What happens during falling phase?

The falling phase is a rapid repolarization followed by the undershoot, when the membrane potential hyperpolarizes past rest. Finally, the membrane potential will return to the resting membrane potential.

What happens during the falling phase of an action potential?

The repolarization or falling phase is caused by the slow closing of sodium channels and the opening of voltage-gated potassium channels. As a result, the membrane permeability to sodium declines to resting levels. This expulsion acts to restore the localized negative membrane potential of the cell.

How does concentration gradient affect membrane potential?

For a cell where there is only one permeant ionic species (only one type of ion that can cross the membrane), the resting membrane potential will equal the equilibrium potential for that ion. The steeper the concentration gradient is, the larger the electrical potential that balances it has to be.

What happens to the membrane potential during the repolarization phase of the action potential and what causes this change?

In neuroscience, repolarization refers to the change in membrane potential that returns it to a negative value just after the depolarization phase of an action potential which has changed the membrane potential to a positive value. This phase occurs after the cell reaches its highest voltage from depolarization.

What happens during the rising phase of the action potential quizlet?

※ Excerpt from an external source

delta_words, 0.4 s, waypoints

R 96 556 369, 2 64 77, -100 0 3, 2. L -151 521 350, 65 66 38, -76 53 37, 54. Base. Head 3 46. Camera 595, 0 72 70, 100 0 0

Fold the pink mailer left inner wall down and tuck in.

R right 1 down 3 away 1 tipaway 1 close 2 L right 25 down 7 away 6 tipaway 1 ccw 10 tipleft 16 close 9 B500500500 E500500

The rising phase of the action potential is due to an increase (x500) in membrane permeability to Na+. The increase in membrane permeability to K+ causes an after-hyperpolarisation. Voltage-activated Na+ and K+ channels confer the ability to generate action potentials.

What happens during the falling phase of the action potential quizlet?

The falling phase of the action potential results from closing sodium channels and opening potassium channels. Unlike sodium gates, potassium gates do not open immediately upon depolarization; it takes about 1 msec for them to open, and stay open as long as the membrane is depolarized.

How is a concentration gradient established and maintained?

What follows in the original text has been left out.